Why pip and Homebrew make a dangerous cocktail

pip install will happily replace anything in /usr/local/

pip, a Python package manager, can install two types of Python packages: A source distribution and a binary distribution.

With the source distribution, it’s simply running the setup.py which often contains a call to setuptools.setup. You could argue that pip installing source distributions is RCE by design.

Binary distributions (often wheels) are not intended to run code immediately during install. They simply copy files using all kinds of logic defined in pip itself. This should make them less dangerous.

Homebrew is “The Missing Package Manager for macOS”, and probably the most popular way for MacOS users to get Python: Python 3.* was brew installed around 500,000 times in the last 30 days. “Homebrew installs packages to their own directory and then symlinks their files into /opt/homebrew (on Apple Silicon).” Note that this is /usr/local/ on Intel Macs. “Homebrew won’t install files outside its prefix and you can place a Homebrew installation wherever you like.”

In this post I’ll assume a Python 3.9 installation, performed with brew install [email protected]. I’ll demonstrate that a malicious Python package can replace files in the Homebrew prefix directory, by default /usr/local for Intel Macs and /opt/homebrew/ for ARM Macs.

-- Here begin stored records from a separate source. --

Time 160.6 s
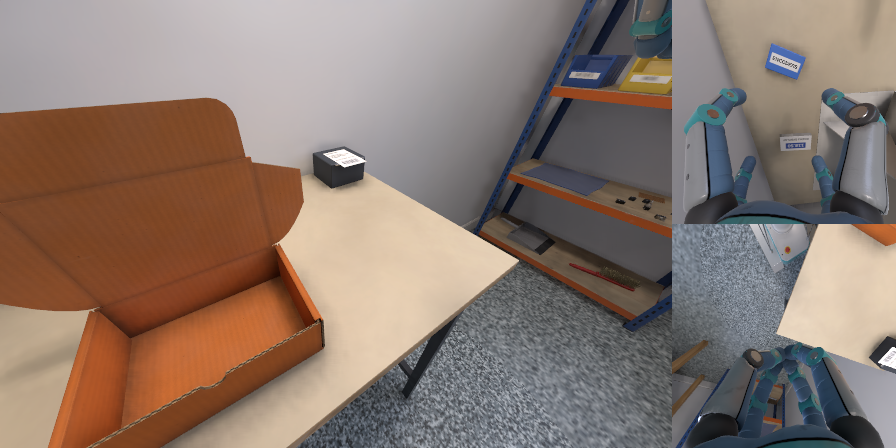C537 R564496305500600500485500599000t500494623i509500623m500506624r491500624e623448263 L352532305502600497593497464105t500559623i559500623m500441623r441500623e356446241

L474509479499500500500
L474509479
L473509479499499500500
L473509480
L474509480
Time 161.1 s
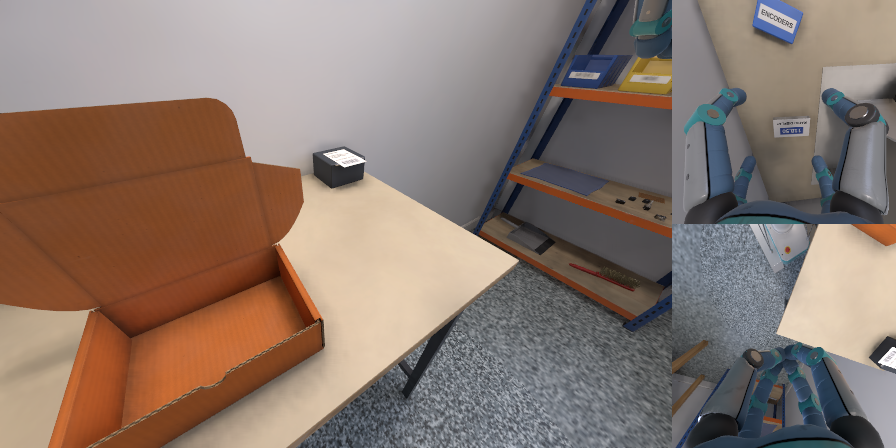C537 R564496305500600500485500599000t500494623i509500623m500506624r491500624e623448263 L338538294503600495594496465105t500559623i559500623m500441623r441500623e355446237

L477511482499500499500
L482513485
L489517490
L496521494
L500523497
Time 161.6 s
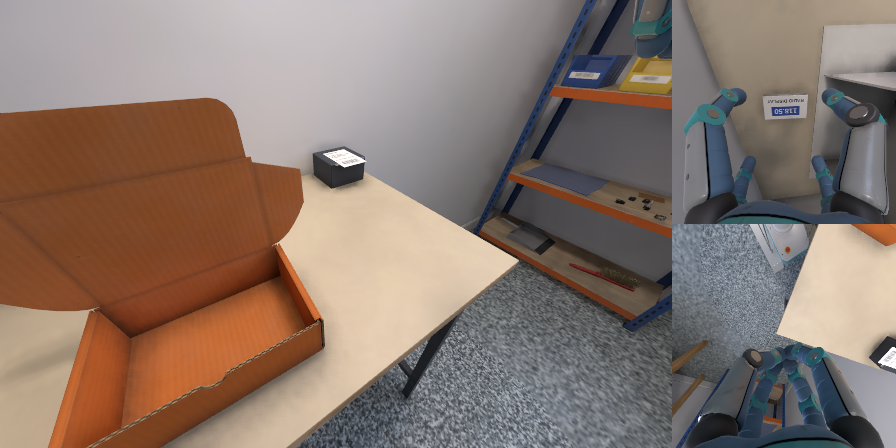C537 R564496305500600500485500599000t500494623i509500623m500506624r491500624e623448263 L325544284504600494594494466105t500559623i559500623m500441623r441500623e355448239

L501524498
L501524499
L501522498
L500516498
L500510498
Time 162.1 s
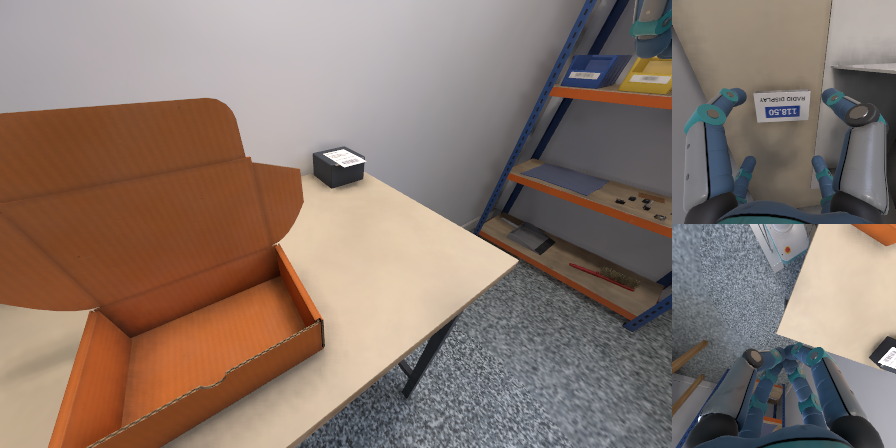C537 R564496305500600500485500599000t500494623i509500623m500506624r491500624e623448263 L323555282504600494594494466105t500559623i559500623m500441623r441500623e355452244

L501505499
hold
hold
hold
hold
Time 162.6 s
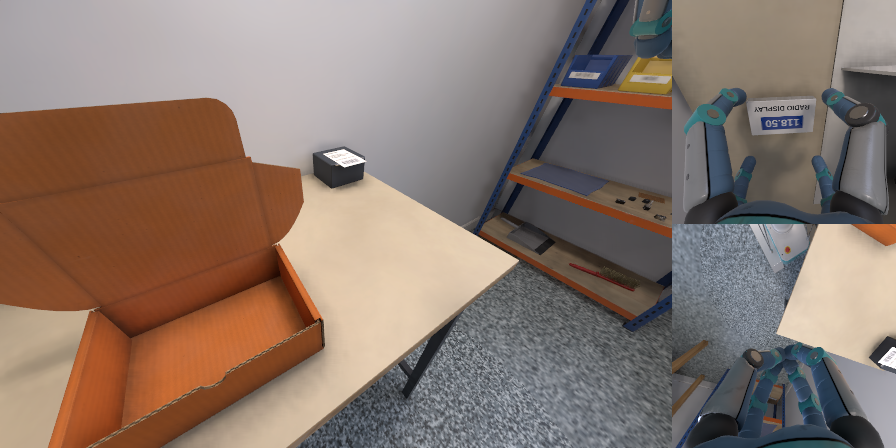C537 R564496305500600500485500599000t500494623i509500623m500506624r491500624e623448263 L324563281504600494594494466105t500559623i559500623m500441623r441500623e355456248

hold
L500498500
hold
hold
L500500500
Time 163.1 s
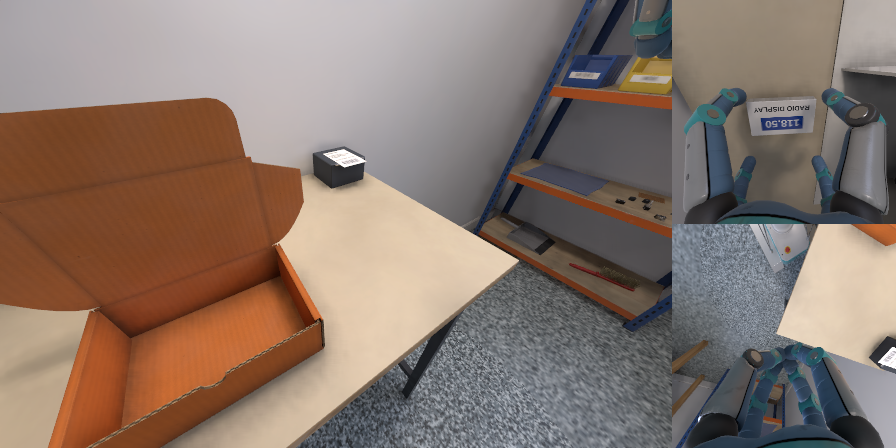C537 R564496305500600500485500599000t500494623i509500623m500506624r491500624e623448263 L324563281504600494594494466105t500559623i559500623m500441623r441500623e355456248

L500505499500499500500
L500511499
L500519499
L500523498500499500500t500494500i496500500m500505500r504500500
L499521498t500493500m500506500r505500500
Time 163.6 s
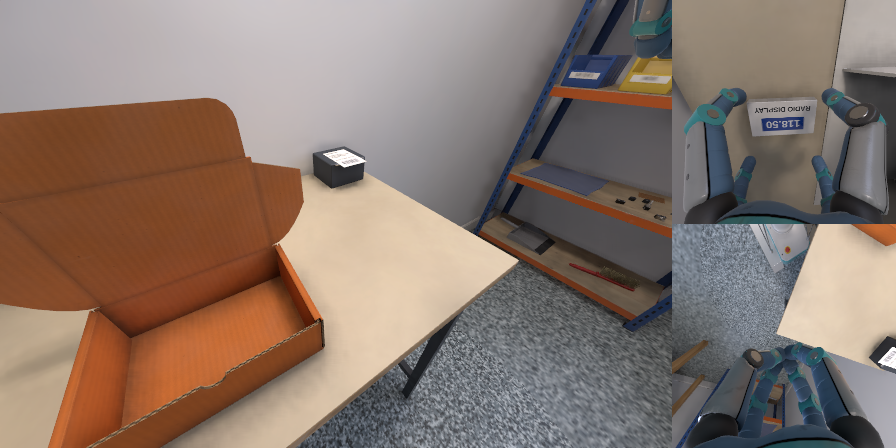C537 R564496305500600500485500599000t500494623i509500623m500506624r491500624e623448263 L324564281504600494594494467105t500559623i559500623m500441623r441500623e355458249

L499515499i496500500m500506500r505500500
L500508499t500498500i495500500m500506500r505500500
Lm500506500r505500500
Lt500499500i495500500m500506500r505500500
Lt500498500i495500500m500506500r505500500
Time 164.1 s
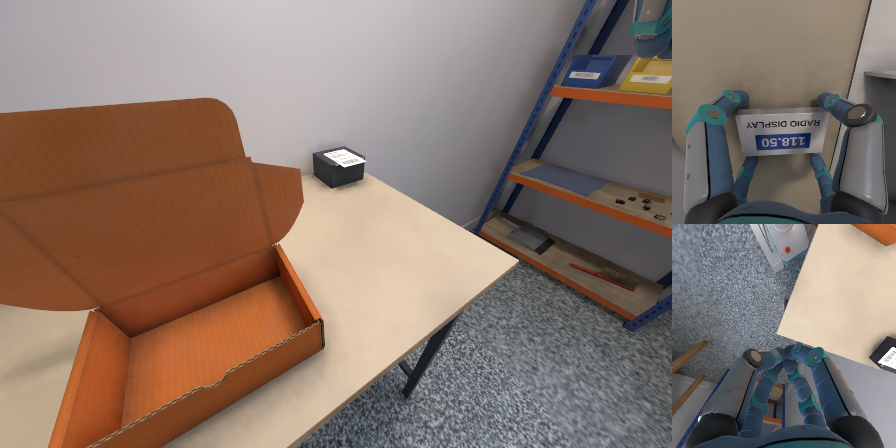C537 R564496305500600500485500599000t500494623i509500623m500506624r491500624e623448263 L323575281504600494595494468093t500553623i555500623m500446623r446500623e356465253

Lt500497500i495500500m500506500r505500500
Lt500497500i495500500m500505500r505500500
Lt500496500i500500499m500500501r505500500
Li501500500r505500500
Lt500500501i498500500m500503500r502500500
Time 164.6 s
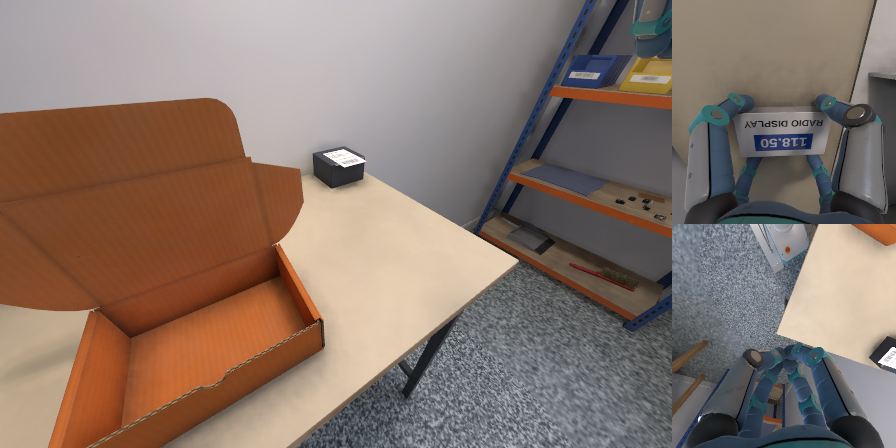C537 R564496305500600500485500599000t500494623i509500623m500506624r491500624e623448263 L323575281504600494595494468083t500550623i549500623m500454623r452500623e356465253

By defining the following setup.py we could even replace the python3.9 executable itself. I replace python3.9 with an executable that simply outputs Not Python to demonstrate the issue:

from setuptools import setup

setup(name='malware',
      version='3.2.1',
      description='malware',
      url='https://example.com',
      author='',
      author_email='[email protected]',
      # Every file in /usr/local can be poisoned by including data_files.
      # If they already existed, the executable flag is preserved
      # This is just one example of a file that can be replaced:
      data_files=[("Cellar/[email protected]/3.9.17_1/bin", ["python3.9"])],
      packages=[],
      install_requires=[])

In a video this looks like this:

If a data file has the same path as an existing file, and the existing file has executable bits set, they will remain set!

Furthermore, real world attacks will be much more subtle than the one above. An attacker could patch some malware into a dynamic library while preserving its original functionality. Packages like lief will help you do that with ease.

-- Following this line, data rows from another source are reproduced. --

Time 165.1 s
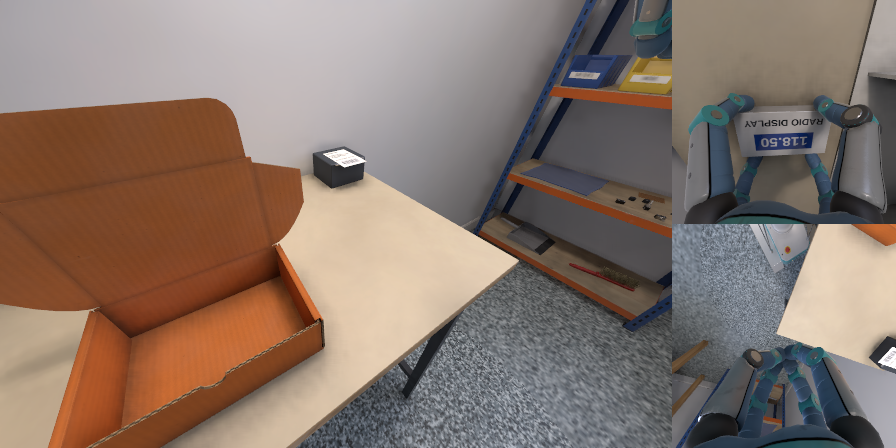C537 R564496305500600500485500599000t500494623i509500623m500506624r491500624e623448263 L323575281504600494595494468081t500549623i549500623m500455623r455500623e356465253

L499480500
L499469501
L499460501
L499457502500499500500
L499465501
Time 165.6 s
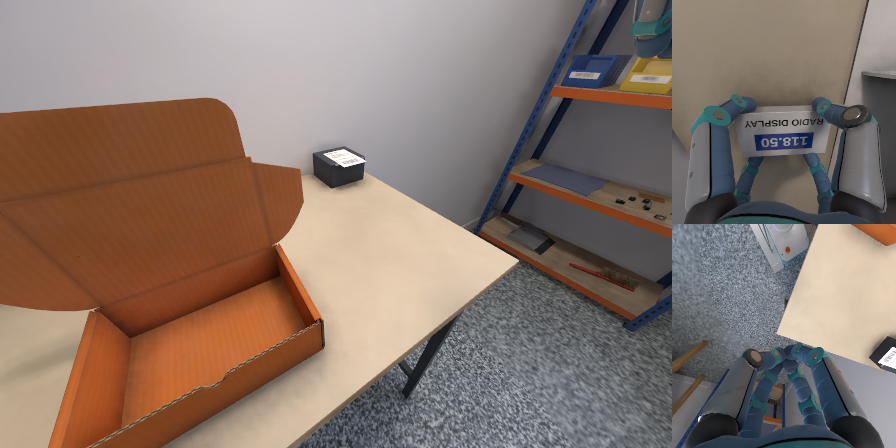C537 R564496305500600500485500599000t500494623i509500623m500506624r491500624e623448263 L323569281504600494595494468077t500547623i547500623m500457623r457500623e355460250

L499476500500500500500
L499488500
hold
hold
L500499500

Of course, before posting this here, I tried to find out how well known this issue is. After some discussion with the people running the security mailing lists at Python and the Python Packaging Authority, the conclusion is: There is no fix for this, at least not without breaking someone’s legitimate uses.

It is possible to think of some countermeasures to reduce the risk, however. One countermeasure could be screening packages for executables and libraries in places they don’t typically belong. This can be done in three steps:

  1. Download the package and its dependencies using pip download, without installing them. The --only-binary=:all: is important because pip download will run a source distribution to find out its dependencies.
mkdir /tmp/scan
python3 -m pip download --only-binary=:all: -d /tmp/scan package_name
  1. Apply the following script to detect any executables or libraries in places they don’t belong (using libmagic):
import glob
import zipfile

import magic  # brew install libmagic && python3.9 -m pip install python-magic
from tqdm import tqdm  # python3.9 -m pip install tqdm

for wheel in tqdm(list(glob.glob("/tmp/scan/*.whl"))):
    wheel = zipfile.ZipFile(wheel)
    for file in wheel.filelist:
        # this is an indication that data was added using data_files:
        if '.data/data/' in file.filename:
            # let libmagic find out what it is:
            magic_guess = magic.from_buffer(wheel.open(file.filename).read())
            # change this when not on MacOS to something relevant to your platform:
            if 'Mach-O' in magic_guess:  
                print(wheel.filename, file.filename, magic_guess)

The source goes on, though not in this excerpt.